In the antenna device 10B having a constitution as mentioned above, owing to the fact that there is provided the positioning concave-portion 67B for the chip-support-piece portion 63B, it becomes possible, similarly as the antenna device 10A in the first exemplified embodiment mentioned above, to prevent the capacitor 70 from causing a positional-deviation even if the cream solder becomes in a liquid state. Therefore, it becomes possible to reduce failures of soldering.

In addition, in this exemplified embodiment, the positioner is formed as a positioning concave-portion 67B which is obtained by recessing a portion of the chip-support-piece portion 63B toward the opposite side with respect to the mounting-side (Z1 side) of the capacitor 70. For this reason, it becomes possible to position the capacitor 70 within the positioning concave-portion 67B and it becomes possible to prevent the positional-deviation of the capacitor 70 excellently. In particular, the positioning concave-portion 67B is formed to have a concave shape and therefore, the positioning-property thereof is high. Therefore, it becomes possible to prevent the positional-deviation of the capacitor 70 more reliably.

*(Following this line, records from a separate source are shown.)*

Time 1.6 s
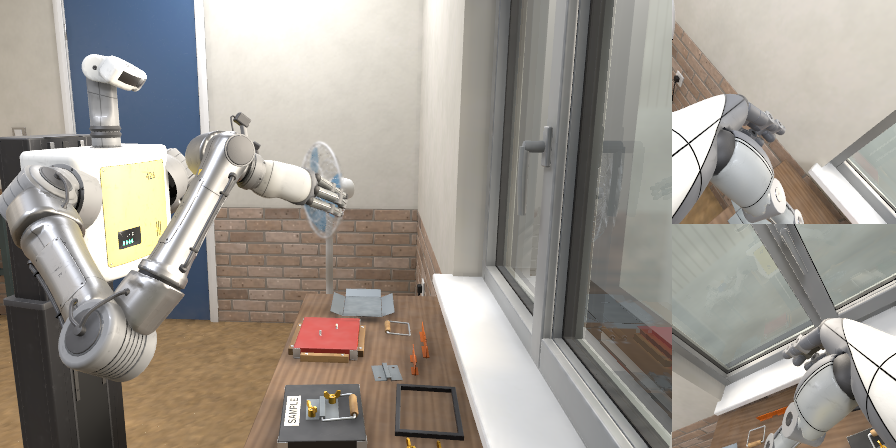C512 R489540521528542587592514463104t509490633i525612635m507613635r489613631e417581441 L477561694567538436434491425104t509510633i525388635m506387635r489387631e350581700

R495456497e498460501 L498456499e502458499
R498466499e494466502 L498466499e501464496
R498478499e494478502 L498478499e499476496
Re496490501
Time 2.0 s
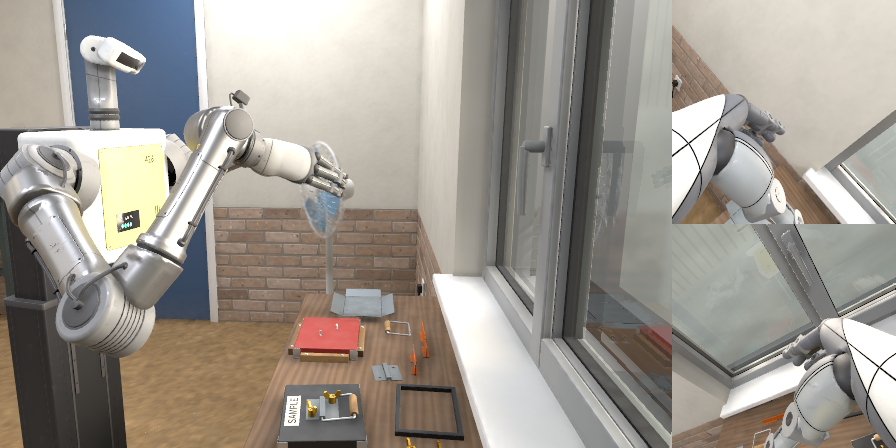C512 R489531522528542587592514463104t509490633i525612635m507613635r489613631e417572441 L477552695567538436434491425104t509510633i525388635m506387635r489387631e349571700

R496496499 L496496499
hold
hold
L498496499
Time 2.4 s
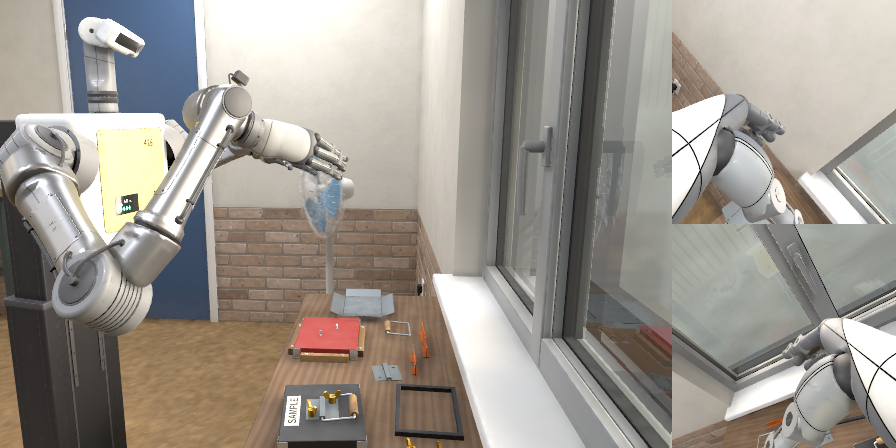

Subsequently, there will be explained an antenna device 10C relating to a third exemplified embodiment of the present invention with reference to the drawings. It should be noted in this exemplified embodiment that although there will be omitted the explanation with regard to the common constitutions with those of the antenna device 10A in the first exemplified embodiment mentioned above, it is assumed that Alphabet “C” will be put at the ends of the reference numerals thereof instead of Alphabet “A” relating to the corresponding elements in the first exemplified embodiment. It should be noted that the Alphabet “C” means a constitution relating to the third exemplified embodiment. Therefore, although there will be eliminated the explanations or the like in the third exemplified embodiment, it is assumed, also with regard to similar constitutions as those of the antenna device 10A in the first exemplified embodiment, that there is a case in which the explanation will be carried out by putting the Alphabet “C”.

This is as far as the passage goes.